L’Iran applique la loi du talion face à la coalition israélo-américaine. Ainsi, les affrontements ont encore franchi un nouveau palier. Ce dimanche, les installations nucléaires ont été visées par les deux parties.
La coalition israélo-américaine a ouvert le bal par des frappes sur des sites abritant de l’uranium enrichi à Natanz. La riposte iranienne ne s’est pas fait attendre. Aujourd’hui, le porte-parole du CGRI a annoncé que l’État sioniste et les États-Unis ont lancé des missiles sur le site de Natanz, qui abriterait des installations nucléaires.
En réponse, Téhéran a tiré un missile balistique qui a frappé la ville de Dimona, en Israël. Il s’agit d’une ville située dans le sud du pays, qui abrite la principale installation nucléaire israélienne, supposée produire du plutonium dans le cadre d’un programme d’armement nucléaire non officiel (estimé entre 80 et 400 ogives).
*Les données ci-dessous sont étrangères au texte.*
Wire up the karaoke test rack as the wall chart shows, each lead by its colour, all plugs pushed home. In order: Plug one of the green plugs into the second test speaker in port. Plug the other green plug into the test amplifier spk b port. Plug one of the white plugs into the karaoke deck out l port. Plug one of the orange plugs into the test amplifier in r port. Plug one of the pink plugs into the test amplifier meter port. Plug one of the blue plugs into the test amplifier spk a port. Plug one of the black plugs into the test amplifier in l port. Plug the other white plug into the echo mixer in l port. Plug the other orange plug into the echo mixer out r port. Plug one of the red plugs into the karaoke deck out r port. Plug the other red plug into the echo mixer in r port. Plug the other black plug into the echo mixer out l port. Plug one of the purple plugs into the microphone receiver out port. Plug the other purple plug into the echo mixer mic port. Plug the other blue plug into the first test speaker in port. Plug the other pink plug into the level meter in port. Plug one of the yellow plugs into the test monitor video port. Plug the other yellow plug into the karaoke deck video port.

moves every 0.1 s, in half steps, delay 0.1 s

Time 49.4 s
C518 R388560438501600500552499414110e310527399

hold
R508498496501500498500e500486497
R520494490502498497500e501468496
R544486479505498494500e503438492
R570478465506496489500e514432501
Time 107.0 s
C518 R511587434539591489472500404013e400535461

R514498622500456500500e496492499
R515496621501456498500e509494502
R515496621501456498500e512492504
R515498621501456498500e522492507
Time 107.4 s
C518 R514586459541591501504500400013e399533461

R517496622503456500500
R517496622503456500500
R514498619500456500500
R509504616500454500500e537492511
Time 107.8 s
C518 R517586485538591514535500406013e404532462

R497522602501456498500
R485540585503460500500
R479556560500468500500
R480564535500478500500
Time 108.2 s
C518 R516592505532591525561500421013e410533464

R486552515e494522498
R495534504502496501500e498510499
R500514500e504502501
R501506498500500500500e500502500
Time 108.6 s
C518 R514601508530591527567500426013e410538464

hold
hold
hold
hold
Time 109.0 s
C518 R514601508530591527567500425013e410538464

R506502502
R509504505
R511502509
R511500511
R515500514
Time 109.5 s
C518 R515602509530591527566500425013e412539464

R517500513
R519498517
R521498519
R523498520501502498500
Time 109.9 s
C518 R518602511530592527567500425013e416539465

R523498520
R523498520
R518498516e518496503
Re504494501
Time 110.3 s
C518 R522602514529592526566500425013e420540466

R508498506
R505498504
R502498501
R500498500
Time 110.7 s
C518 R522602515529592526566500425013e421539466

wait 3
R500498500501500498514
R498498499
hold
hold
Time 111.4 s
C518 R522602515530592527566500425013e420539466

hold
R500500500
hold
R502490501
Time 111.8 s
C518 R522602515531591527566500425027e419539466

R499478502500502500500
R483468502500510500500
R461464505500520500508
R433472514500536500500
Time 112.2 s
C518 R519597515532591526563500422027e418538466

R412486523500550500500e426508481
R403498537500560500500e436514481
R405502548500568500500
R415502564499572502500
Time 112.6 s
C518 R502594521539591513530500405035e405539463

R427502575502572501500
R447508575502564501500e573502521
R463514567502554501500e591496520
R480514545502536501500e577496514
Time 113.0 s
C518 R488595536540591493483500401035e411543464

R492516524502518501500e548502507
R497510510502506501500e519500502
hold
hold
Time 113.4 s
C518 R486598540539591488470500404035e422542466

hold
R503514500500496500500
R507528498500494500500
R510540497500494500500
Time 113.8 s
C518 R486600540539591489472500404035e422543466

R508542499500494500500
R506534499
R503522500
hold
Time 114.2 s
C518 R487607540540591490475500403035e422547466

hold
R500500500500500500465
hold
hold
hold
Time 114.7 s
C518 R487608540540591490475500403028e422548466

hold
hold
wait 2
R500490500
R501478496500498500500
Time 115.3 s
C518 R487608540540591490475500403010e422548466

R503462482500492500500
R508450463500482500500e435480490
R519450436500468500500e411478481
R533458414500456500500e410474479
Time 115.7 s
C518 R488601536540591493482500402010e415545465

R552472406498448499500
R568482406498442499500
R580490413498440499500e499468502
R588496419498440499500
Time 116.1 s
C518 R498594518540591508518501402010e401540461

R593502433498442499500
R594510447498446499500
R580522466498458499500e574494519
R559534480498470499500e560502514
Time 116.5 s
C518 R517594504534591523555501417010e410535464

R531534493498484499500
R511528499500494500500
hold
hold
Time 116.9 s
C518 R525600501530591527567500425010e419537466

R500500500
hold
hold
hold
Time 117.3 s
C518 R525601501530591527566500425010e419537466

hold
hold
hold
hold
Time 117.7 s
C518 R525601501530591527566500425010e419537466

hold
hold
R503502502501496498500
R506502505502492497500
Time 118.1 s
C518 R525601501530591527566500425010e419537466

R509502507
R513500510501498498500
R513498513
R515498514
Alors que le Dôme de fer serait devenu vulnérable face aux frappes iraniennes, Israël, accusé de violations du droit international, aurait saisi le Conseil de sécurité des Nations unies pour demander une session d’urgence. L’État hébreu accuse également l’Iran d’utiliser des munitions à fragmentation interdites.
Après les tirs iraniens visant notamment des zones proches de sites sensibles en Israël, le directeur général de l’AIEA, Rafael Mariano Grossi, a appelé à une retenue militaire maximale afin d’éviter un accident nucléaire.